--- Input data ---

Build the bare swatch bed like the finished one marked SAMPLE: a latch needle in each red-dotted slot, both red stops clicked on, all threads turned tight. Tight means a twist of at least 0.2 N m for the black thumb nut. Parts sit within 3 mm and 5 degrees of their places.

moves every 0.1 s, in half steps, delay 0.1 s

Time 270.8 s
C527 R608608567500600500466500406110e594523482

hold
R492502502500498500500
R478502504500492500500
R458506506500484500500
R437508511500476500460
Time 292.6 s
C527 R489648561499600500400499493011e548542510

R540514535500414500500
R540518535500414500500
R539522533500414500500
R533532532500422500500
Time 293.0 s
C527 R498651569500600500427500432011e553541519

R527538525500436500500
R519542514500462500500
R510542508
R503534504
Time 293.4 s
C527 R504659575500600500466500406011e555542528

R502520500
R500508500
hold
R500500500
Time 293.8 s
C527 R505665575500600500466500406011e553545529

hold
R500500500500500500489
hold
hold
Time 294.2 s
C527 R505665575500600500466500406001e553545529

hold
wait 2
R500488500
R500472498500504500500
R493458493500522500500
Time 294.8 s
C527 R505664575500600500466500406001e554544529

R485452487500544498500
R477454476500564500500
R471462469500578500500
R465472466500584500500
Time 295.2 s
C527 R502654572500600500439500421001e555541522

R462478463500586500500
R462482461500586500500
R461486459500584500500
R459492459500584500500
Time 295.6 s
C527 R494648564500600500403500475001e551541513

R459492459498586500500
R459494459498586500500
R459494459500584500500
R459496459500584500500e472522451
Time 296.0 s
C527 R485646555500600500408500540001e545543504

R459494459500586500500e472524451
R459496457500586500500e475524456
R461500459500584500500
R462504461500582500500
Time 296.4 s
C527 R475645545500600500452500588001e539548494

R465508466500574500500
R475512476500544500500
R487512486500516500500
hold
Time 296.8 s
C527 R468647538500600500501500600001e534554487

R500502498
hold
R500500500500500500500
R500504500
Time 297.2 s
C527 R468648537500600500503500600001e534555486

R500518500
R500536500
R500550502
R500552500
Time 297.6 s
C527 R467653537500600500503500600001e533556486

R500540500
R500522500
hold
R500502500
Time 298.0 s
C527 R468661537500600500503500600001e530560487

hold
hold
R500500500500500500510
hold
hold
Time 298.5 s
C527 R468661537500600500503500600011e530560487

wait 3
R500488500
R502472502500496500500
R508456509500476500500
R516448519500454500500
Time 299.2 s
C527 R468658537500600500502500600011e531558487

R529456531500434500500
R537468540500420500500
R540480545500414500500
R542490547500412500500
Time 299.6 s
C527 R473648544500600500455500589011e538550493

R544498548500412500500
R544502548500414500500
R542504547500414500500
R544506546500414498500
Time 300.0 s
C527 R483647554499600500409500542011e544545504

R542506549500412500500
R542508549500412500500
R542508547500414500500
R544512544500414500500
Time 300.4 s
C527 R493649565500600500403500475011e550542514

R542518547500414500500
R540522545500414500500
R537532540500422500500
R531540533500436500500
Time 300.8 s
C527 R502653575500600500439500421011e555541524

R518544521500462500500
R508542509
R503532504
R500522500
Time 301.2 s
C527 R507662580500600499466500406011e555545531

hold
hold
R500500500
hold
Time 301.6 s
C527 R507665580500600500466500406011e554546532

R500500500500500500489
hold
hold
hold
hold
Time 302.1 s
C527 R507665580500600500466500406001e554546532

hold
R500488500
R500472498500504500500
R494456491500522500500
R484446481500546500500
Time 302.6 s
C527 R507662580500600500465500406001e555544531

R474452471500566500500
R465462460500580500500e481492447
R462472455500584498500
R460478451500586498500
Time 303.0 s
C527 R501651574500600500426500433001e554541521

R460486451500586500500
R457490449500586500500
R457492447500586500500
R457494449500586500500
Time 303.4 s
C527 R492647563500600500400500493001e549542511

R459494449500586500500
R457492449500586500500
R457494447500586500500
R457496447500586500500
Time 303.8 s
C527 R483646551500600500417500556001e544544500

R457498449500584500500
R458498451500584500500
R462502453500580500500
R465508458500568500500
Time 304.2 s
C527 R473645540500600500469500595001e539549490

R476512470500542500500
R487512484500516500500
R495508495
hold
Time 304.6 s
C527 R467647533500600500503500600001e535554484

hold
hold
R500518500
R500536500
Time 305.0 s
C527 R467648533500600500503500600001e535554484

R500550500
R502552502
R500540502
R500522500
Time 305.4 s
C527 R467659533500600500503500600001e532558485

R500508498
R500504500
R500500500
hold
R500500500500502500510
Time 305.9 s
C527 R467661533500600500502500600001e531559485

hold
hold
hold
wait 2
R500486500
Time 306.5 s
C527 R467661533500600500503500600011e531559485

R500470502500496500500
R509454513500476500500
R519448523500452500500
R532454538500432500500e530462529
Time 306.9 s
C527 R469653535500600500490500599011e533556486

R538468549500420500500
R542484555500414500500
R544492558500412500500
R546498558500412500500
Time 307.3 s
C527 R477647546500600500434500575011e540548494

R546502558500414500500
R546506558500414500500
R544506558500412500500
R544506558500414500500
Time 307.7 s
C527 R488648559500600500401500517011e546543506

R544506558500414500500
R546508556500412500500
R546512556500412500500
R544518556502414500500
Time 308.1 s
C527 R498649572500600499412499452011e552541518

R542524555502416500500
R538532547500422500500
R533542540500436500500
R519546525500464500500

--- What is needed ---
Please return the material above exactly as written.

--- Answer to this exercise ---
Build the bare swatch bed like the finished one marked SAMPLE: a latch needle in each red-dotted slot, both red stops clicked on, all threads turned tight. Tight means a twist of at least 0.2 N m for the black thumb nut. Parts sit within 3 mm and 5 degrees of their places.

moves every 0.1 s, in half steps, delay 0.1 s

Time 270.8 s
C527 R608608567500600500466500406110e594523482

hold
R492502502500498500500
R478502504500492500500
R458506506500484500500
R437508511500476500460
Time 292.6 s
C527 R489648561499600500400499493011e548542510

R540514535500414500500
R540518535500414500500
R539522533500414500500
R533532532500422500500
Time 293.0 s
C527 R498651569500600500427500432011e553541519

R527538525500436500500
R519542514500462500500
R510542508
R503534504
Time 293.4 s
C527 R504659575500600500466500406011e555542528

R502520500
R500508500
hold
R500500500
Time 293.8 s
C527 R505665575500600500466500406011e553545529

hold
R500500500500500500489
hold
hold
Time 294.2 s
C527 R505665575500600500466500406001e553545529

hold
wait 2
R500488500
R500472498500504500500
R493458493500522500500
Time 294.8 s
C527 R505664575500600500466500406001e554544529

R485452487500544498500
R477454476500564500500
R471462469500578500500
R465472466500584500500
Time 295.2 s
C527 R502654572500600500439500421001e555541522

R462478463500586500500
R462482461500586500500
R461486459500584500500
R459492459500584500500
Time 295.6 s
C527 R494648564500600500403500475001e551541513

R459492459498586500500
R459494459498586500500
R459494459500584500500
R459496459500584500500e472522451
Time 296.0 s
C527 R485646555500600500408500540001e545543504

R459494459500586500500e472524451
R459496457500586500500e475524456
R461500459500584500500
R462504461500582500500
Time 296.4 s
C527 R475645545500600500452500588001e539548494

R465508466500574500500
R475512476500544500500
R487512486500516500500
hold
Time 296.8 s
C527 R468647538500600500501500600001e534554487

R500502498
hold
R500500500500500500500
R500504500
Time 297.2 s
C527 R468648537500600500503500600001e534555486

R500518500
R500536500
R500550502
R500552500
Time 297.6 s
C527 R467653537500600500503500600001e533556486

R500540500
R500522500
hold
R500502500
Time 298.0 s
C527 R468661537500600500503500600001e530560487

hold
hold
R500500500500500500510
hold
hold
Time 298.5 s
C527 R468661537500600500503500600011e530560487

wait 3
R500488500
R502472502500496500500
R508456509500476500500
R516448519500454500500
Time 299.2 s
C527 R468658537500600500502500600011e531558487

R529456531500434500500
R537468540500420500500
R540480545500414500500
R542490547500412500500
Time 299.6 s
C527 R473648544500600500455500589011e538550493

R544498548500412500500
R544502548500414500500
R542504547500414500500
R544506546500414498500
Time 300.0 s
C527 R483647554499600500409500542011e544545504

R542506549500412500500
R542508549500412500500
R542508547500414500500
R544512544500414500500
Time 300.4 s
C527 R493649565500600500403500475011e550542514

R542518547500414500500
R540522545500414500500
R537532540500422500500
R531540533500436500500
Time 300.8 s
C527 R502653575500600500439500421011e555541524

R518544521500462500500
R508542509
R503532504
R500522500
Time 301.2 s
C527 R507662580500600499466500406011e555545531

hold
hold
R500500500
hold
Time 301.6 s
C527 R507665580500600500466500406011e554546532

R500500500500500500489
hold
hold
hold
hold
Time 302.1 s
C527 R507665580500600500466500406001e554546532

hold
R500488500
R500472498500504500500
R494456491500522500500
R484446481500546500500
Time 302.6 s
C527 R507662580500600500465500406001e555544531

R474452471500566500500
R465462460500580500500e481492447
R462472455500584498500
R460478451500586498500
Time 303.0 s
C527 R501651574500600500426500433001e554541521

R460486451500586500500
R457490449500586500500
R457492447500586500500
R457494449500586500500
Time 303.4 s
C527 R492647563500600500400500493001e549542511

R459494449500586500500
R457492449500586500500
R457494447500586500500
R457496447500586500500
Time 303.8 s
C527 R483646551500600500417500556001e544544500

R457498449500584500500
R458498451500584500500
R462502453500580500500
R465508458500568500500
Time 304.2 s
C527 R473645540500600500469500595001e539549490

R476512470500542500500
R487512484500516500500
R495508495
hold
Time 304.6 s
C527 R467647533500600500503500600001e535554484

hold
hold
R500518500
R500536500
Time 305.0 s
C527 R467648533500600500503500600001e535554484

R500550500
R502552502
R500540502
R500522500
Time 305.4 s
C527 R467659533500600500503500600001e532558485

R500508498
R500504500
R500500500
hold
R500500500500502500510
Time 305.9 s
C527 R467661533500600500502500600001e531559485

hold
hold
hold
wait 2
R500486500
Time 306.5 s
C527 R467661533500600500503500600011e531559485

R500470502500496500500
R509454513500476500500
R519448523500452500500
R532454538500432500500e530462529
Time 306.9 s
C527 R469653535500600500490500599011e533556486

R538468549500420500500
R542484555500414500500
R544492558500412500500
R546498558500412500500
Time 307.3 s
C527 R477647546500600500434500575011e540548494

R546502558500414500500
R546506558500414500500
R544506558500412500500
R544506558500414500500
Time 307.7 s
C527 R488648559500600500401500517011e546543506

R544506558500414500500
R546508556500412500500
R546512556500412500500
R544518556502414500500
Time 308.1 s
C527 R498649572500600499412499452011e552541518

R542524555502416500500
R538532547500422500500
R533542540500436500500
R519546525500464500500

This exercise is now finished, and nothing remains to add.